Rapunzel’s father was a carpenter and her mother did everything else but carpentry. They lived on a small hill surrounded by lilacs in spring and snow in winter. Their home was modest but beautiful, built by the capable and talented hands of her father and decorated by the silken hands of her mother. Sometimes they would open the shutters and peer out of the window, careful to hide themselves behind the lace curtains as they watched their neighbor working in her garden full of lettuce.
Their neighbor would always wear a deep green dress with a pattern of sparkling lettuce printed on it, gardening gloves, and a green wide brimmed hat with a veil to block out all traces of sunlight. She wore this apparel because the pattern of the lettuce on her dress would lure the growing plants to life. She couldn’t make it come up any other way…she was a witch!

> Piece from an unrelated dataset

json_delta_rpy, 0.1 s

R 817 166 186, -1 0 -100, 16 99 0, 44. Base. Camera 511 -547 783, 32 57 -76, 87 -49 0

The couple would watch her and make little jokes about her crazy antics and the way she decorated her yard and home. Even though they had animosity towards the witch, their jokes never went so far as to say an evil thing about her. Whenever they tried, they bit their tongue, sometimes so hard it bled. Hanging on a silver nail in the witch’s house were scissors, put there to prevent evil things to be said about her behind her back. The scissors are a hex to clip the tongues of any malevolent neighbors. Rapunzel’s parents laughed and talked about how amazingly old the witch must have been.
One evening while visiting their friends across town, the couple drank five bottles of homemade wine and decided to run through the mud as they hit each other with cattails growing by the side of the creek. They remember frolicking this way the night Rapunzel was conceived.

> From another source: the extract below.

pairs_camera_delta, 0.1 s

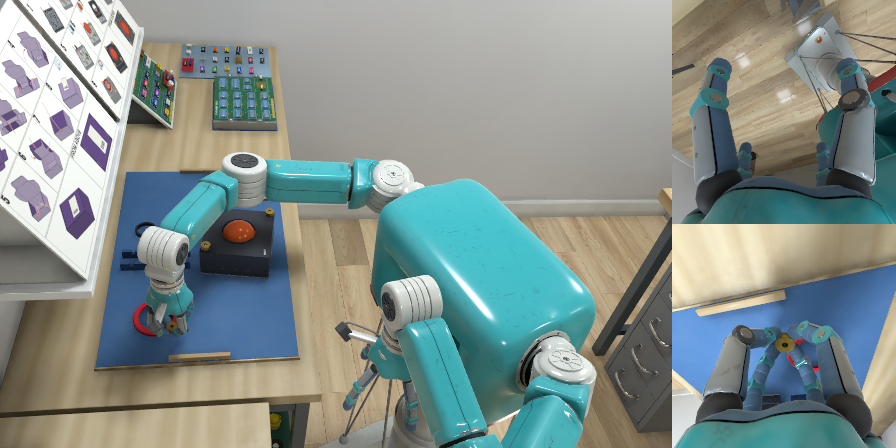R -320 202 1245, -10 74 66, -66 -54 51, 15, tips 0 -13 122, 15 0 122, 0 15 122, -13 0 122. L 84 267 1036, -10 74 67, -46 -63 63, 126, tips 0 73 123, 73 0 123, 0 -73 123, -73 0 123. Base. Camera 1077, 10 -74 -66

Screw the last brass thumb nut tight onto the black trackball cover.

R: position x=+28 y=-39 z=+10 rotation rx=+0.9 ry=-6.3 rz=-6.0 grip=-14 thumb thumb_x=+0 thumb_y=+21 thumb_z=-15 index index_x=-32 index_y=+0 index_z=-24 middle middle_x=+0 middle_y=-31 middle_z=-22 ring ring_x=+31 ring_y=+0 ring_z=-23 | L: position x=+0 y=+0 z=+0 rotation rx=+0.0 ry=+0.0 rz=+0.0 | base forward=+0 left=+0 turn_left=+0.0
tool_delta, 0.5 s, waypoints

Soon, the carpenter’s wife began to feel very sick and all she could think about was the witch’s lettuce. Rapunzel’s father tried to get her mother to eat but she wouldn’t. She would break down sobbing, then vomit, and plead for the witch’s lettuce.

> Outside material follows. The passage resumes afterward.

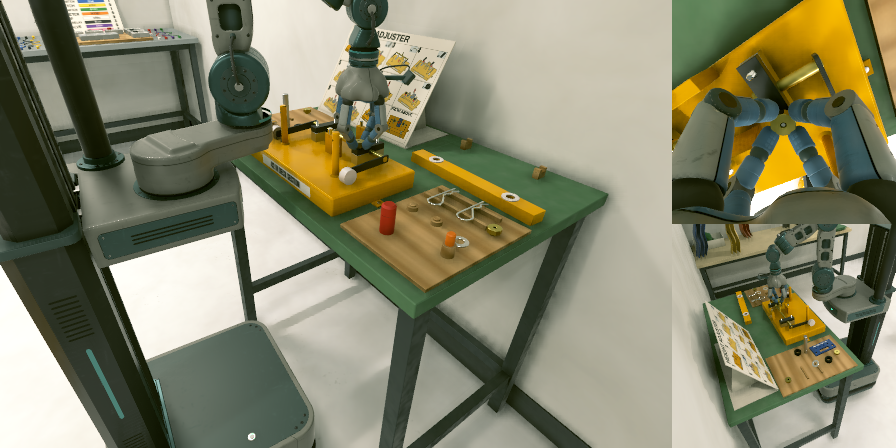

At night she would stay awake with her fists clenched and all her muscles strung like a wire. She stared at the ceiling as she tossed, trying to find a comfortable position. Keeping her husband awake, she constantly pleaded for him to get her the witch’s lettuce.
After work one day, he entered his newly dark life of a messy house as his crazy pregnant wife stared listlessly out the window at the lettuce. Her once nubile body was now thin and gaunt save for her bloated abdomen. Her once shiny, long golden ringlets were now a mess of faded corn silk.
Her eyes which were once brigh
t blue had turned lightless. It was too much for him to take. He disliked being reduced to stealing the witch’s lettuce but he decided that night to sneak into the garden for his ailing bride. The witch’s property was surrounded by a ninety foot tall wrought iron fence . Silver cupids danced their frozen minuet in exact patterns throughout the intricate swirls and iron leaves.
Every so often a jewel would gleam at him from the pattern entwined in iron. The crescent moon looked like a discarded fingernail but was his only light source. The shadows the fence cast were long, black, ominous, and seemed to be ever-changing. Crickets chirped in the bushes all around him. Breezes tossed his hair ever so slightly and horses snorted sleepily in the
pasture nearby. Behind the witch’s fence, everything was still and silent, seeming waiting with baited breath for his intrusion.
The carpenter took his shovel and dug under the fence, praying all the while. The soil on the witch’s side of the fence was rich and black and made his internal organs feel like they were being smothered by a warm wet quilt. Despite this, he was able to run to the lettuce patch and throw as many as he could fit into the pillowcases he had brought. He then scurried under the fence like a rat and threw the dirt back into the hole he created. The witch’s soil he dug earlier was now dirt. Only the witch’s garden contained rich soil; he and everyone else had to make do with dirt.